Lunchables production started in the summer of 1988. Bob Drane, who was then Oscar Mayer’s vice president for new business strategy, developed these meals-ready-to-eat, which come in white plastic trays that are packaged in school bus-yellow paper boxes.

As it happened, Oscar Mayer merged with Kraft in 1988, and that same year, Philip Morris, the tobacco industry behemoth responsible for the Marlboro Man, bought Kraft for $12.9 billion. So when Drane needed $30 million to fund 10 assembly lines to spit out Lunchables, he appeared before a Philip Morris executive board to plead his case.

Sure, Lunchables were full of salt, sugar and fat, but they had the potential to make millions –– billions even. Of course the Philip Morris executives approved Drane’s funding request.

I learned all of this reading “Salt, Sugar, Fat: How the Food Giants Hooked Us,” the recent bestseller by New York Times reporter Michael Moss, a Pulitzer Prize winner.
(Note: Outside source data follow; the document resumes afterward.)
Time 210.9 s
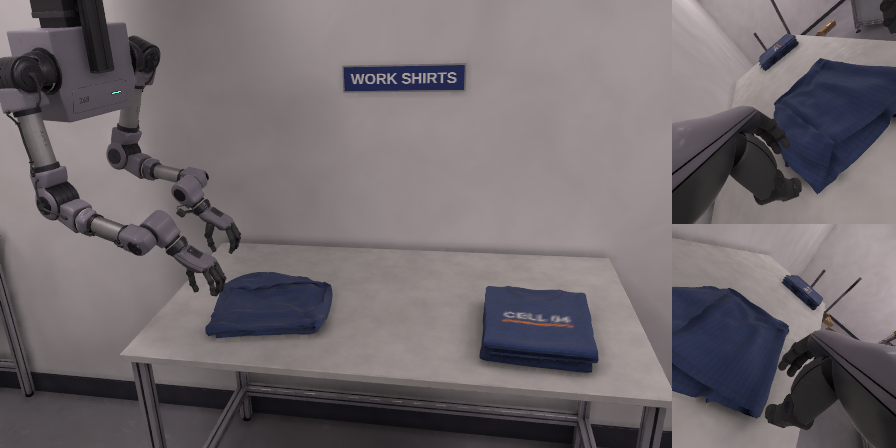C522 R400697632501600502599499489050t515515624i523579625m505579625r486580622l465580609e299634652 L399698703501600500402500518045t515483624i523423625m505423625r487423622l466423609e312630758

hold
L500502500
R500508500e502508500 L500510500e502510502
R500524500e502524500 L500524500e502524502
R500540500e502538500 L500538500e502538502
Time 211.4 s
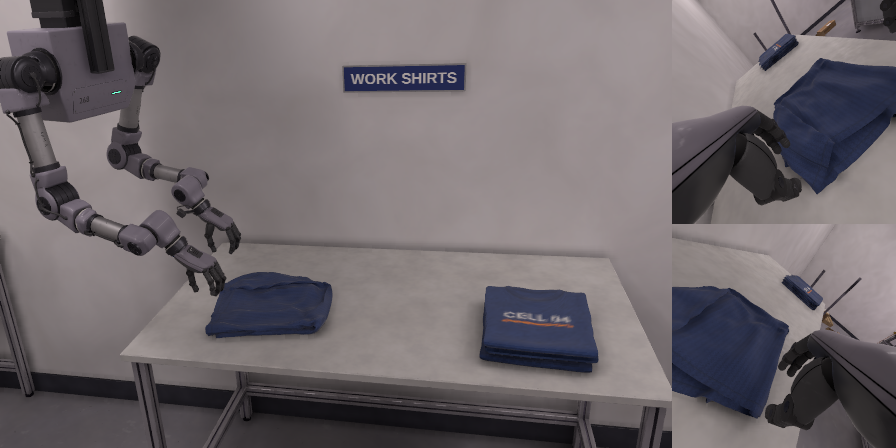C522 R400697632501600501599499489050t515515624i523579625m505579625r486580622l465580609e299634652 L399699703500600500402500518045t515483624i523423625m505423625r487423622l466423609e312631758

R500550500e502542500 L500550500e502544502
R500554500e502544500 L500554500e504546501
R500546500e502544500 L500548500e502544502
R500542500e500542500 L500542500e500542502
Moss’s 347-page tome shines a bright light on the dark side of America’s processed-food industry, which has made an incomprehensible fortune peddling cheap food products whose primary purpose is to make life more convenient for overscheduled, overworked American families, with little regard for health considerations.

“Salt, Sugar, Fat” tears down the veil that for too long shrouded the processed-food industry, uncovering its obsession with the almighty profit margin and the cutthroat competition that has defined its marketing practices. Children and the poor have long been the innocent victims of the so-called “supermarket wars,” which pit mega-corporations against one another as they ruthlessly vie for ever-greater territory in grocery store aisles. The Lunchable is but one of thousands of weapons in this ceaseless battle.